Sans statuer sur cette question, d’ailleurs en l’état non tranchée par la Cour de cassation, la juridiction du second degré jugeait qu’elle n’était pas valablement saisie de l’action en paiement des droits éludés, les citations à comparaître ayant été délivrées postérieurement à la prescription des actions publique et fiscale, solution conforme à deux arrêts non publiés de la chambre criminelle (Crim., 2 décembre 1998, Bull. crim., n° 97-84.777 et Crim., 15 mai 2001, pourvoi n° 00-84.753), aux termes desquels l’action civile ne peut plus être exercée devant la juridiction répressive après l’expiration du délai de prescription de l’action publique, qu’il appartient à la partie civile d’interrompre par un acte de poursuite en faisant elle-même délivrer une citation au prévenu.

 

Revenant sur cette jurisprudence, la chambre criminelle censure cette analyse en relevant que la cour d’appel avait été régulièrement saisie, par la déclaration d’appel, de l’action en paiement des droits éludés engagée avant la prescription de l’action publique.

 

Ce faisant, la chambre criminelle apporte simplification et cohérence au sort de l’action civile devant les juridictions répressives en cas d’extinction de l’action publique. On rappellera en effet que la chambre criminelle admet, de longue date, le maintien de la compétence de la juridiction répressive pour connaître de l’action civile, en dépit de l’extinction de l’action publique en raison du décès du prévenu (Crim., 22 décembre 1958, Bull. crim., n°762), de l’amnistie (Crim., 2 mars 1971, Bull. crim., n° 68), de l’abrogation de la loi pénale (Crim., 16 décembre 1954, Bull. crim., n° 405), dès lors du moins qu’une première décision au fond est intervenue.

 

Dans le second arrêt commenté du 15 mai 2008, la chambre criminelle, faisant application de sa jurisprudence du 2 avril 2008, a, au visa de l’article 10 du code de procédure pénale, cassé un arrêt de cour d’appel qui, après avoir constaté la prescription de l’action publique, déboutait de ses demandes la partie civile, appelante d’une décision de relaxe, en énonçant que l’ action civile se prescrit selon les règles du code de procédure pénale lorsqu’elle est portée devant les juridictions répressives.
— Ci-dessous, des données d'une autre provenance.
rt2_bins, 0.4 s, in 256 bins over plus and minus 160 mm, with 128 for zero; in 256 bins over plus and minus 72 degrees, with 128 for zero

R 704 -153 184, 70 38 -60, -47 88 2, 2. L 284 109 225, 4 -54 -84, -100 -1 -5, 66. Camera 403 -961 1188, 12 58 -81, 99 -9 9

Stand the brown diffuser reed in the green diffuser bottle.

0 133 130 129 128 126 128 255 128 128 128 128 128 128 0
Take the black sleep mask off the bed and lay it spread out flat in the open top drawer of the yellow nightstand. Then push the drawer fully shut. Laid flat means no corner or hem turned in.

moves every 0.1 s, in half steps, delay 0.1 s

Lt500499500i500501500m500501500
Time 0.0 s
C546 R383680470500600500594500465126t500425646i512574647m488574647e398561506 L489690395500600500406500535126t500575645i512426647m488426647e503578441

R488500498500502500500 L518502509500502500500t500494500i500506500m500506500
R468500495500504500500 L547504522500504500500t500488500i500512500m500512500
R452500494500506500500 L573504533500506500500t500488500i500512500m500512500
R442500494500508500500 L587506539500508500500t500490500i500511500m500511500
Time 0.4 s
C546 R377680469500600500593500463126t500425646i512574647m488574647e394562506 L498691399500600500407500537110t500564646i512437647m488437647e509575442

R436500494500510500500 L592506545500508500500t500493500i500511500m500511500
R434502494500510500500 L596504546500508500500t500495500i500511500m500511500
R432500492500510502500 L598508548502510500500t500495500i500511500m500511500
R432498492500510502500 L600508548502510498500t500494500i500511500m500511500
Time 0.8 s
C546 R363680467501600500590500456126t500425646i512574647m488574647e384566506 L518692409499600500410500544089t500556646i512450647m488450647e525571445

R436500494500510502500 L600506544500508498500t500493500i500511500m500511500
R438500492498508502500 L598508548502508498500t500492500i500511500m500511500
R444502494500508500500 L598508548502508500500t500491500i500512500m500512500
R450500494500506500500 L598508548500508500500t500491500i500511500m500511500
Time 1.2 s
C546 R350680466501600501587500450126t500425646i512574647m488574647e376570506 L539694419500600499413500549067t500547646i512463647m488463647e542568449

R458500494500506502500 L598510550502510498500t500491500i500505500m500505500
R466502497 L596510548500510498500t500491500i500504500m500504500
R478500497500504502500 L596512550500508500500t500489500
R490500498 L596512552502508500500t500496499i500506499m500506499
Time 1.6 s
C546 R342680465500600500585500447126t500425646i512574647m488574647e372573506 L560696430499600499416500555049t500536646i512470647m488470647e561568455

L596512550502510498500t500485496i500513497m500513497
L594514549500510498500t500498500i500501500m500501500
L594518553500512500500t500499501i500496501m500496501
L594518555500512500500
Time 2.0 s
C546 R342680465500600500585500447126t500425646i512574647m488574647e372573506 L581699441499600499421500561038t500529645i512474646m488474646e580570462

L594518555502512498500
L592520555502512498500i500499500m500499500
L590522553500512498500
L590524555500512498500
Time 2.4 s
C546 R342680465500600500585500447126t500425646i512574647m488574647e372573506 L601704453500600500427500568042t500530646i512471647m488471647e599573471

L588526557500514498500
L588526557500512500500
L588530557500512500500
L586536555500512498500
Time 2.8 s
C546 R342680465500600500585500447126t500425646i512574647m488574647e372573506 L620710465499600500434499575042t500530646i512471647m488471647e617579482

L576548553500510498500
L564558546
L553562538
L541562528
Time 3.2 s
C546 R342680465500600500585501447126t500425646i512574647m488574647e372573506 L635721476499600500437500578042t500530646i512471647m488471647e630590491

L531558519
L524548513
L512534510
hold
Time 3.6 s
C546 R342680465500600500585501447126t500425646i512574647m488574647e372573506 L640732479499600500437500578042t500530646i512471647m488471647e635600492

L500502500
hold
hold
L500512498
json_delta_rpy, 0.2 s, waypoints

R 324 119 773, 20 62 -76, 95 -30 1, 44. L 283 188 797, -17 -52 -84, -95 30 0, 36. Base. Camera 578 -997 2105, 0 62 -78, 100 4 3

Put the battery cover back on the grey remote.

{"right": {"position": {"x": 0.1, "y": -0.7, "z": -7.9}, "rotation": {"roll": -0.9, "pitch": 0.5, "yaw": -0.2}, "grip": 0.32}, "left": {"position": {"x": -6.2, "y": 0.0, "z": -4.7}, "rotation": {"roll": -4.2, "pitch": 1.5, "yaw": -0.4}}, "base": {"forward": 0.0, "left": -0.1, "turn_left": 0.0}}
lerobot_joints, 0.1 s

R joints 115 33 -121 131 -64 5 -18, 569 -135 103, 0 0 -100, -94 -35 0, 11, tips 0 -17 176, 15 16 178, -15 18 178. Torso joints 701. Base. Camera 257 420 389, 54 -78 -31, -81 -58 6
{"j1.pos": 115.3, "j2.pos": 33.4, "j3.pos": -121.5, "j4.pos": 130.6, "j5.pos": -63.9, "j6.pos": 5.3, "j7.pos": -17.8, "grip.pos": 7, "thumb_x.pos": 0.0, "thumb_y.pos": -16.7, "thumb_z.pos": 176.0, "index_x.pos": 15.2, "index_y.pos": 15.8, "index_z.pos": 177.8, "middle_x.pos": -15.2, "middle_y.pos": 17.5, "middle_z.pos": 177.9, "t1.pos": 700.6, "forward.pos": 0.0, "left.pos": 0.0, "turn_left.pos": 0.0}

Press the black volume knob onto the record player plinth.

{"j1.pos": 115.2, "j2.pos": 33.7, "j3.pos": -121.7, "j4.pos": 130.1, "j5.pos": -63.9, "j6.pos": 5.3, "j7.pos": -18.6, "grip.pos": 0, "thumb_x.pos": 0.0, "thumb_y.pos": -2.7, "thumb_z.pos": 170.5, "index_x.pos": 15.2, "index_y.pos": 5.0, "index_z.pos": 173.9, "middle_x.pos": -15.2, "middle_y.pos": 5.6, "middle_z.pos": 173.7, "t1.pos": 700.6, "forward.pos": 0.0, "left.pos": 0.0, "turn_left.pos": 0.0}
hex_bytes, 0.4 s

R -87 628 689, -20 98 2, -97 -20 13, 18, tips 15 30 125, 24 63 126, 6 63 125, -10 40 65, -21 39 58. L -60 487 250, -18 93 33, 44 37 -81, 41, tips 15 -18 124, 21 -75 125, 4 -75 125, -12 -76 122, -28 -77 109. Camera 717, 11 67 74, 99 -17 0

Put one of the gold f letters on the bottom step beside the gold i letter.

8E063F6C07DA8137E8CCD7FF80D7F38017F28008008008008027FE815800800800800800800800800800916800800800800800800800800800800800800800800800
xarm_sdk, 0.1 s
La cour de cassation constate que l’action civile se prescrivant selon les règles du code civil, en l’espèce à expiration d’un délai de dix ans, la cour d’appel demeurait compétente pour statuer sur une telle action.

 

On relèvera que depuis la loi du 17 juin 2008 relative à la réforme de la prescription en matière civile cette jurisprudence est caduque : l’article 10 du code de procédure pénale disposant désormais que l’action civile exercée devant une juridiction répressive se prescrit selon les règles de l’action publique. La réduction de trente ans à cinq ans de la prescription civile de droit commun impliquant que, dans certains cas, elle sera plus courte que la prescription de l’action publique, le législateur n’a pas souhaité que ces dispositions aient pour conséquence d’interdire à la victime d’agir devant le juge pénal lorsque la prescription civile est acquise avant la prescription pénale.